The need for a power analysis in a clinical trial for example is to be able to calculate/estimate how many participants to recruit to have a chance of finding a treatment effect (of a given minimum size) if it exists. It isn't feasible to recruit an endless number of patients, first because of time constraints and second because of cost constraints.
So, imagine we are taking a Bayesian approach to said clinical trial. Although flat priors are in theory possible, sensitivity to the prior is advisable anyway since, unfortunately, more than one flat prior is available (which is odd I'm now thinking, as really there should only be one way of expressing utter uncertainty).

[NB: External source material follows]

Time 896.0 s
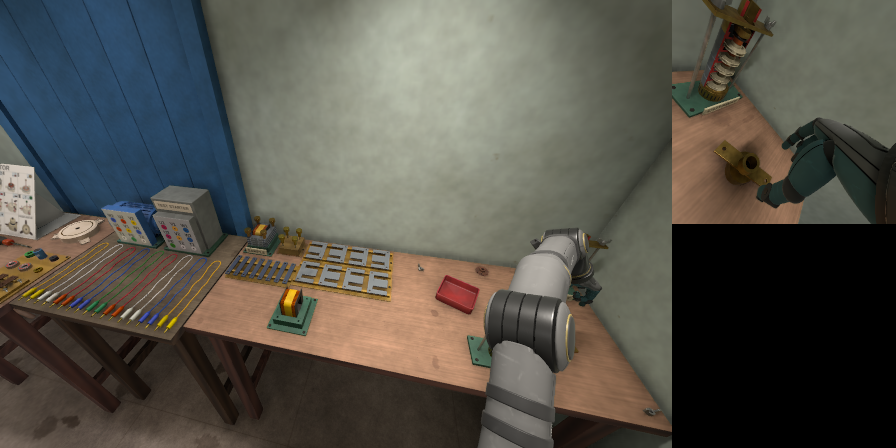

So, imagine that, further, we do a sensitivity analysis (the model and not just the prior would also be under scrutiny here). This involves simulating from a plausible model for 'the truth'. In classical/Frequentist statistics, there are four candidates for 'the truth' here: H0, mu=0; H1, mu!=0 where either are observed with error (as in our real world), or without error (as in the unobservable real world). In Bayesian statistics, there are two candidates for 'the truth' here: mu is a random variable (as in the unobservable real world); mu is a random variable (as in our observable real world, from an uncertain individual's point of view).
So really it depends who you're trying to convince A) by the trial and B) by the sensitivity analysis. If it's not the same person, that would be quite strange.
What is actually in question is a consensus on what truth is and on what substantiates tangible evidence. The shared ground is that signature probability distributions are observable in our real observable world that do in some way evidently have some underlying mathematical truth that just happens to be so by chance, or is by design. I will stop there as this isn't an Arts page, but rather a Science page, or that's my understanding.